This is a guest blogpost by James Corcoran, SVP Customer Value, KX
Generating tangible business value from data in as short a time frame as possible is becoming a strategic priority for businesses in every industry sector.
Real-time data is the driving force behind this new imperative, with numerous studies showing how business decisions based on real-time insights can increase revenues, improve customer satisfaction, drive operational efficiency and enhance profitability.
As more and more companies recognize the strategic importance of real-time data, the suitability of existing data architectures to support real-time analytics is being put under the microscope.
In most organisations, data resides in a multitude of formats, applications, and locations. Each dataset can hold critical insights that can be unlocked by bringing that data together in a database to run queries. To achieve this, organisations typically employ a ‘big data’ approach to data management and analytics. This trend started with data warehousing more than 20 years ago and more recently has evolved to data lakes, where structured and unstructured data can be stored at any scale in a central repository.
However, many companies are now finding that rather than making data analysis faster it actually adds complexity, significant latency, and cost to the process of querying enterprise data and returning the analysis.
Historically, data management has fallen under the ownership of the IT department and employees with the technical skills needed to run queries and analyses were rarely found outside of the IT team. That world no longer exists. Today a flexible and intelligent data infrastructure is needed to facilitate self-serve analytics, allowing business users right across an enterprise to access the insights found within the data and act on them in real-time.
To achieve this, most of the leading analyst firms recommend implementing a tiered data management fabric (what Gartner calls a Unified Data Delivery platform).
By implementing a data management fabric, organisations can make their data available for analysis – both streaming and historical – in real-time, for maximum business value. It also reduces the need for costly integration projects as data remains in the location where it is most efficient for it to be housed (i.e. Oracle, S3, etc).

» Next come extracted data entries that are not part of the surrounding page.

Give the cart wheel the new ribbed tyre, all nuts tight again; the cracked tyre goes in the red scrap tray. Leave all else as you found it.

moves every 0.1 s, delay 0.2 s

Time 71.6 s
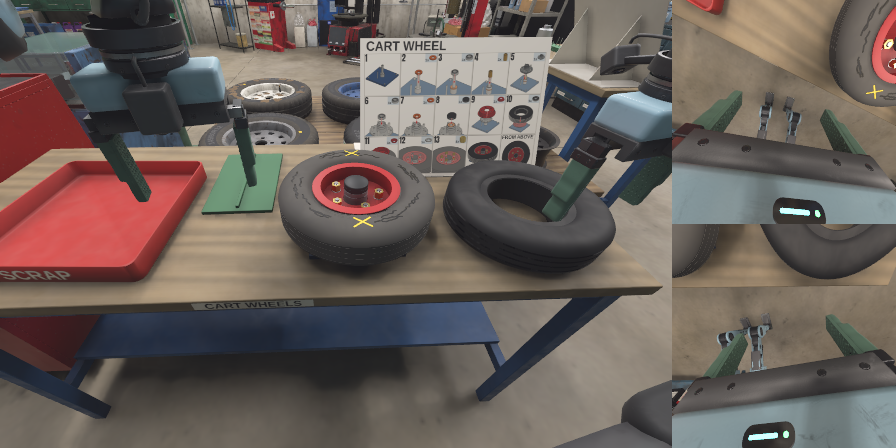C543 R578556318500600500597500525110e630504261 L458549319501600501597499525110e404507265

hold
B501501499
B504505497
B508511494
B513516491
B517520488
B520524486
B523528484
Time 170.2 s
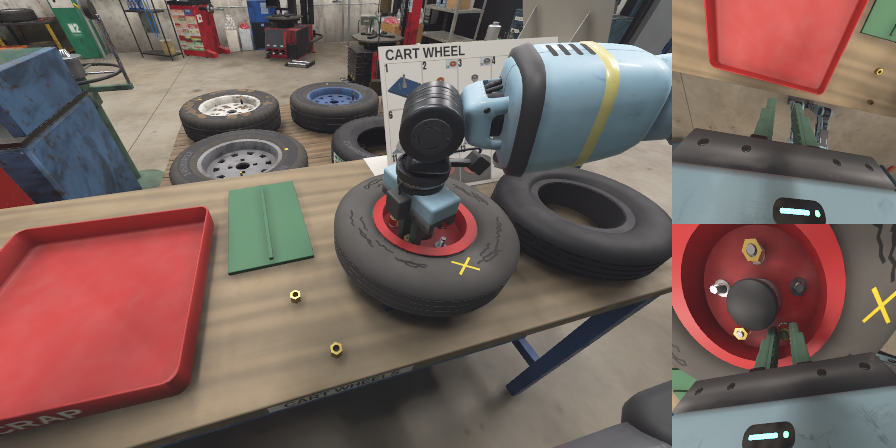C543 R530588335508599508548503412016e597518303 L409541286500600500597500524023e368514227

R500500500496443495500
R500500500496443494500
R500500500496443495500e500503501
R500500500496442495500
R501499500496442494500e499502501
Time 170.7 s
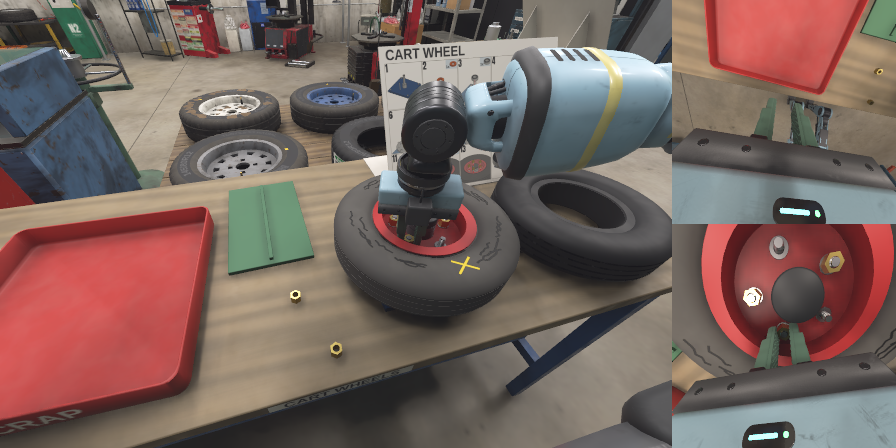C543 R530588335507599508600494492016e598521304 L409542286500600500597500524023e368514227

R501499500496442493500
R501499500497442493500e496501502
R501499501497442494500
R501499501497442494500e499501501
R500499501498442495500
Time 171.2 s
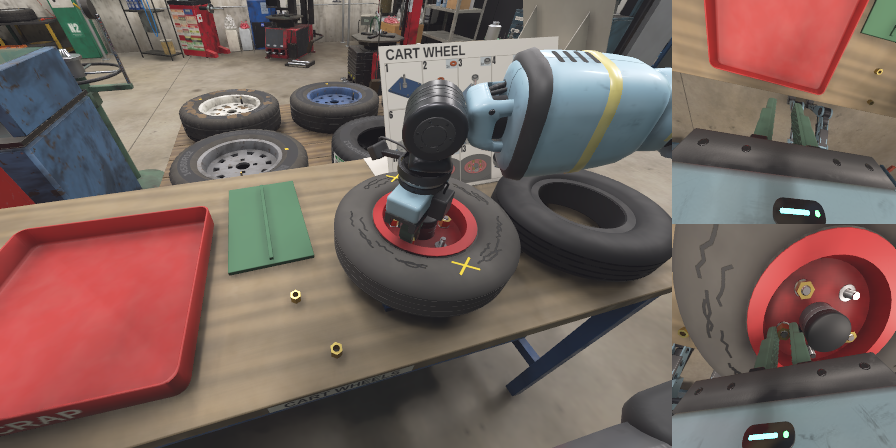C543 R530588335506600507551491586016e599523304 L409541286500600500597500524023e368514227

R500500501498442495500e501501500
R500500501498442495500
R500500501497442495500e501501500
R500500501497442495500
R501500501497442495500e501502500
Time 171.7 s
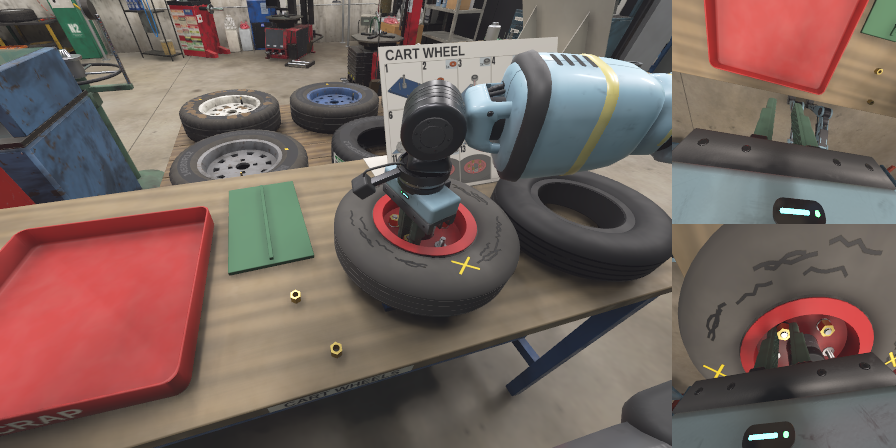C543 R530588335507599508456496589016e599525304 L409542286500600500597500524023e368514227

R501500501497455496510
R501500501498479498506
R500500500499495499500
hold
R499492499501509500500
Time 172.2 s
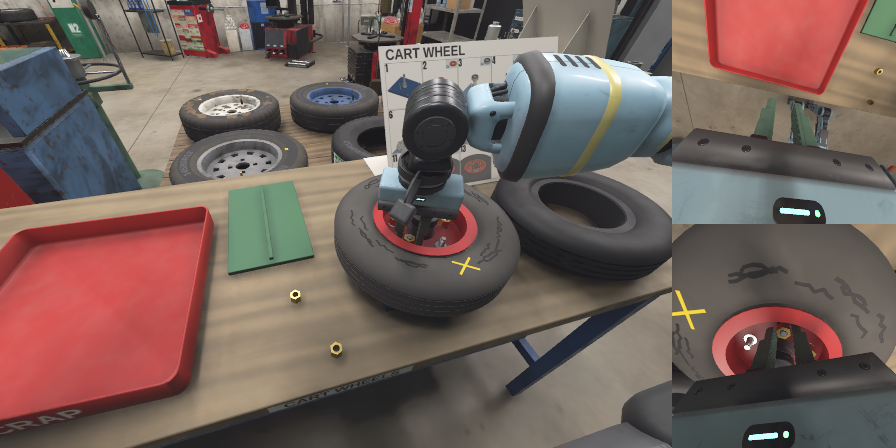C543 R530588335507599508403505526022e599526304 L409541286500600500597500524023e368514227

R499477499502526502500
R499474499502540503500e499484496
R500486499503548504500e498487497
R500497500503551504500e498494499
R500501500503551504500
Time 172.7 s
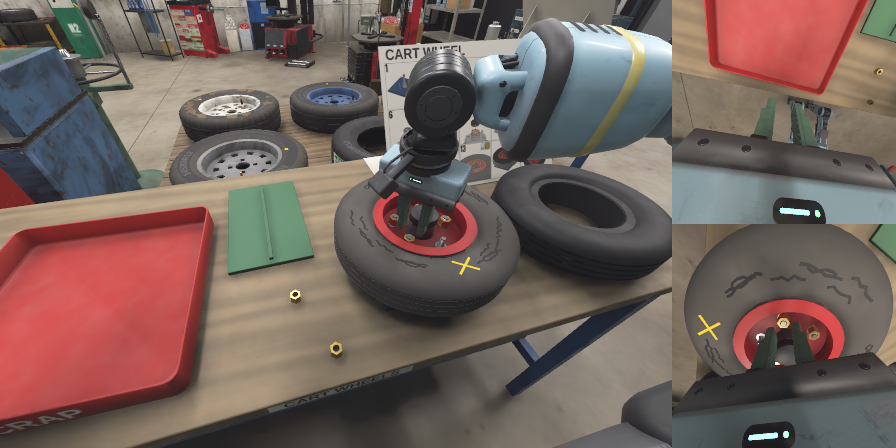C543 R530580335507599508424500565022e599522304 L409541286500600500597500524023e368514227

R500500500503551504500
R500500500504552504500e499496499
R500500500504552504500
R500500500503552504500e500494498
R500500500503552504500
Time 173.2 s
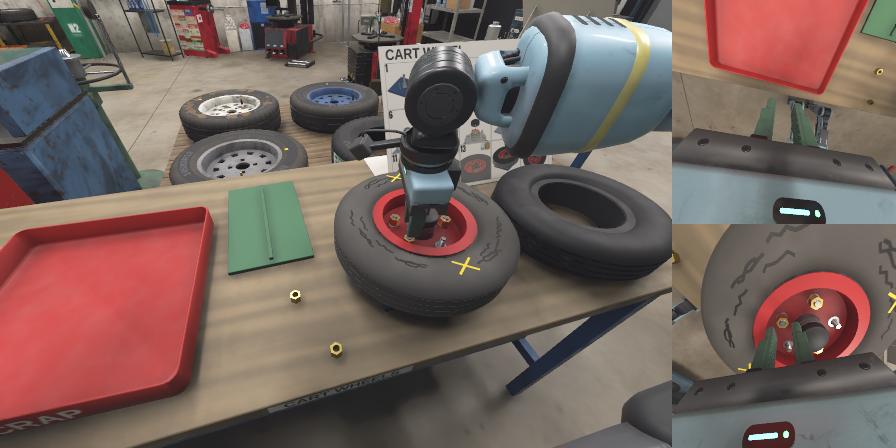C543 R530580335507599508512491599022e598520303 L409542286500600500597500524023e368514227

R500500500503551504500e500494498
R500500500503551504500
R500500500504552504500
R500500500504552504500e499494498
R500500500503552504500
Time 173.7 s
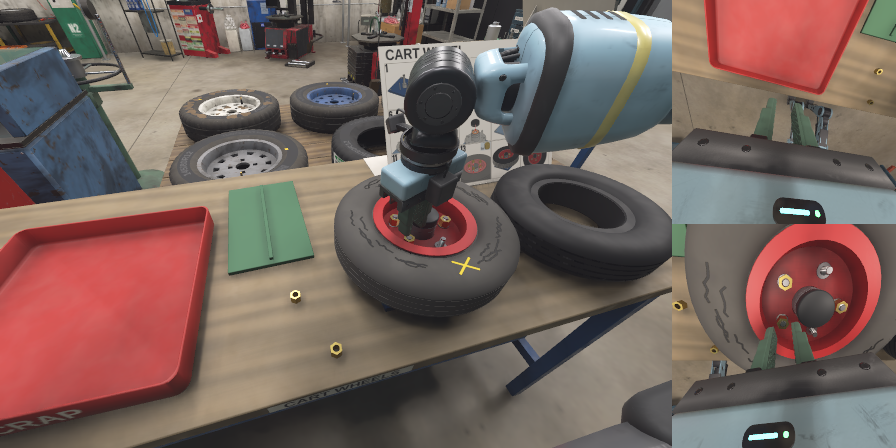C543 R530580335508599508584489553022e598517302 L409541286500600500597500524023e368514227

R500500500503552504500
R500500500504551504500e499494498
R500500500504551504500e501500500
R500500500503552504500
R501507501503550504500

While there are a number of key components that should be present in a data management fabric – such as being able to support data delivery latencies (both batch and streaming) and being able to run anywhere, whether on-prem, hybrid or public cloud, there are two fundamental requirements.
Firstly, storage and compute must be separated i.e. processing is taken to where the data resides. Secondly, any infrastructure design must be able to access both relational and non-relational data (from Hadoop, cloud object stores, file stores, NoSQL stores, etc) via push-down processing and interface with these externalized platforms via standard languages and tooling.
This drive for standard languages and tooling results, in effect, with a distributed SQL engine sitting on top of a virtualised data layer, where queries are sent to the underlying databases, with the results then being aggregated and sent back to the user. By pushing workloads down to where the data resides at source, the heavy lifting is done at the optimum location. Without distributed SQL, too much complexity lands on the shoulders of the end-user as they need to have full knowledge of the underlying structure and location of the different datasets. In this data fabric model, data is more easily accessed and queried on a self-serve basis by business users across the enterprise.
The fast and the curious
Data volumes are only going to increase, data landscapes are only going to get more complex. The need for organizations to extract the value from their data in-the-moment will move from a nice to have to a critical need.
It’s important to say that at KX, we don’t believe a data management fabric requires existing big data architectures to be replaced. We advocate adding a fast-data layer using an analytics and management engine that can federate queries across existing storage repositories, whatever and wherever they reside.
However, without an approach that incorporates distributed SQL and some of the other key elements described above, businesses risk falling behind competitors who can respond to operational challenges and business opportunities faster, using insights and intelligence gained from in-the-moment analysis of real-time and historic data wherever that data resides.